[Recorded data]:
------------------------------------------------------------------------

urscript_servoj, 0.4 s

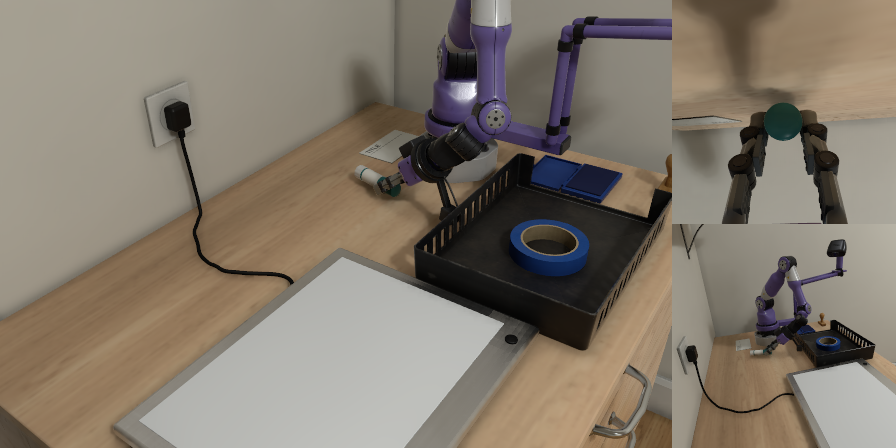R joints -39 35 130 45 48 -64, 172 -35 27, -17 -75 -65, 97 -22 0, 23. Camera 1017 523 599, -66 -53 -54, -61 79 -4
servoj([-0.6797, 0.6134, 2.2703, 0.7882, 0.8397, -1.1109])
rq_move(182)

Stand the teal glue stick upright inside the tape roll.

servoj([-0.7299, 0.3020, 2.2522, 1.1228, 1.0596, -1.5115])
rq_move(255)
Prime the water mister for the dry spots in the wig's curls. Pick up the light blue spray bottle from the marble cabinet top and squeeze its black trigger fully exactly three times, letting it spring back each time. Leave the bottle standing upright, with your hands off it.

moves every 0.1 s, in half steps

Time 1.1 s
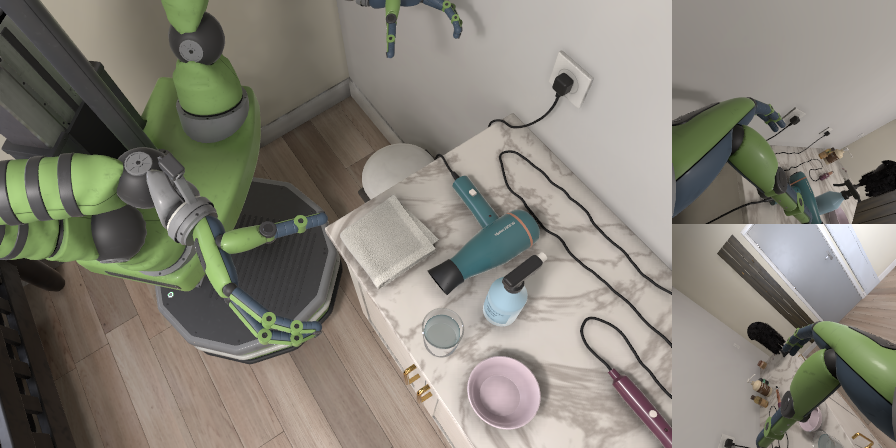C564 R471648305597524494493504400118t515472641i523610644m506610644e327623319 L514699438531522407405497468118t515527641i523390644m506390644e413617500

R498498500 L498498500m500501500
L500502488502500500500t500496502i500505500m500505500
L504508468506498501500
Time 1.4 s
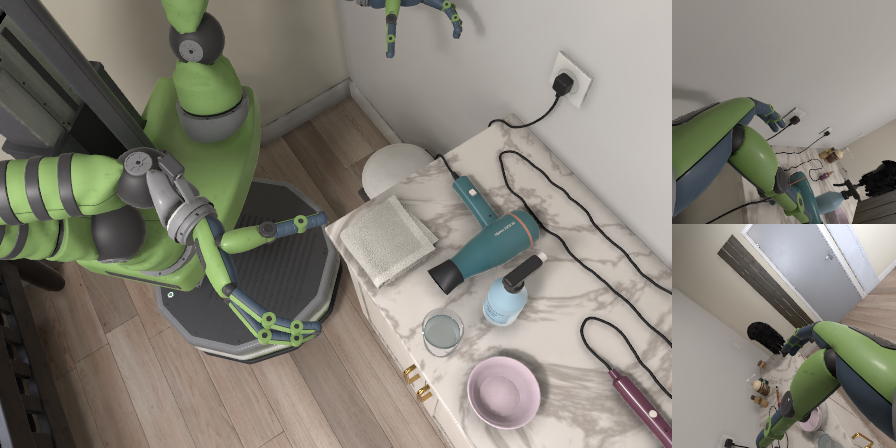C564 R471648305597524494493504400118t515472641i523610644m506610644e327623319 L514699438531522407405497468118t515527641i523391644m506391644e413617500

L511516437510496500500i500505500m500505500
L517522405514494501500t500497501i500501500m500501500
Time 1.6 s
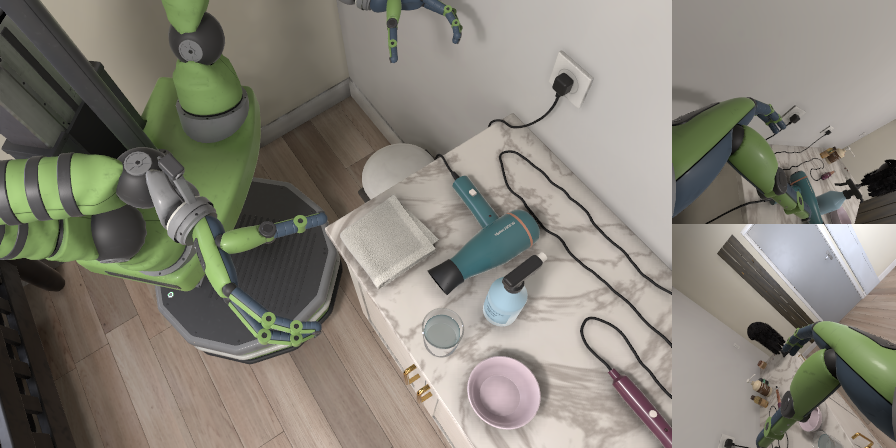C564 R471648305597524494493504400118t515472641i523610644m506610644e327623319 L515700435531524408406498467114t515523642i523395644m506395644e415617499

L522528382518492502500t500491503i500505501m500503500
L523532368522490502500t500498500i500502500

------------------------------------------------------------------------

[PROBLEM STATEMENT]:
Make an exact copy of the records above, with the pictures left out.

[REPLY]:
urscript_servoj, 0.4 s

R joints -39 35 130 45 48 -64, 172 -35 27, -17 -75 -65, 97 -22 0, 23. Camera 1017 523 599, -66 -53 -54, -61 79 -4
servoj([-0.6797, 0.6134, 2.2703, 0.7882, 0.8397, -1.1109])
rq_move(182)

Stand the teal glue stick upright inside the tape roll.

servoj([-0.7299, 0.3020, 2.2522, 1.1228, 1.0596, -1.5115])
rq_move(255)
Prime the water mister for the dry spots in the wig's curls. Pick up the light blue spray bottle from the marble cabinet top and squeeze its black trigger fully exactly three times, letting it spring back each time. Leave the bottle standing upright, with your hands off it.

moves every 0.1 s, in half steps

Time 1.1 s
C564 R471648305597524494493504400118t515472641i523610644m506610644e327623319 L514699438531522407405497468118t515527641i523390644m506390644e413617500

R498498500 L498498500m500501500
L500502488502500500500t500496502i500505500m500505500
L504508468506498501500
Time 1.4 s
C564 R471648305597524494493504400118t515472641i523610644m506610644e327623319 L514699438531522407405497468118t515527641i523391644m506391644e413617500

L511516437510496500500i500505500m500505500
L517522405514494501500t500497501i500501500m500501500
Time 1.6 s
C564 R471648305597524494493504400118t515472641i523610644m506610644e327623319 L515700435531524408406498467114t515523642i523395644m506395644e415617499

L522528382518492502500t500491503i500505501m500503500
L523532368522490502500t500498500i500502500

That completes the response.